Insurance is expensive, but it can be more expensive if a car owner drives too many miles per year or keeps getting involved in accidents which result in too many claims. Here are a few tips for saving on auto insurance:

  • Reduce the distance driven to about 800 miles per month. It will save you 10% or hundreds of dollars per year in Low Mileage Discount.
  • Always drive safely by following all the traffic rules and maintain a clean driving record. You may receive a no-claim bonus which acts as a discount on your next premium, and a safe driver discount of at least 25%.
  • Enjoy lower rates by maintaining a credit score higher than 700.
  • Save 10% or more on your premium by choosing a higher deductible of $1,000 or more.
  • Install Telematics Program to monitor the times of day you drive, sudden changes in speed, and mileage. It helps you save about 15% or more in premiums.

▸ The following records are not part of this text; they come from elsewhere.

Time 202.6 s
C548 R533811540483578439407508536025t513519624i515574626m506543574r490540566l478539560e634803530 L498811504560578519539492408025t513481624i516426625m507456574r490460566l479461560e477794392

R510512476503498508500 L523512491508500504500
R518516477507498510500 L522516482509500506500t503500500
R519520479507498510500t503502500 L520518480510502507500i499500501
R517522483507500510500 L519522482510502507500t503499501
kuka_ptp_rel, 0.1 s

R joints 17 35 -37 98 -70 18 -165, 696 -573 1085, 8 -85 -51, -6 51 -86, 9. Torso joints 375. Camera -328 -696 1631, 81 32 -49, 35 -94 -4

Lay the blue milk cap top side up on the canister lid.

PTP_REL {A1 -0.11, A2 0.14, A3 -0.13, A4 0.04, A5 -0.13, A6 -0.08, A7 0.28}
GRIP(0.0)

  • Install safety features such as anti-lock brakes, airbags, and GPS-based security systems to get 3% to 5% in discounts.
  • Get all the discounts possible, including multi-vehicle discount, senior citizen discount, good student discount (about 15%), military veteran, garage parking, etc.

Whether you have money or not, it is your duty as a car owner to make sure that your car is insured at all times. The best option is to pay upfront for the policy because that comes with a paid-in-full discount of 5-10%. If you can’t pay upfront for cover, you can get a very low or zero car insurance down payment.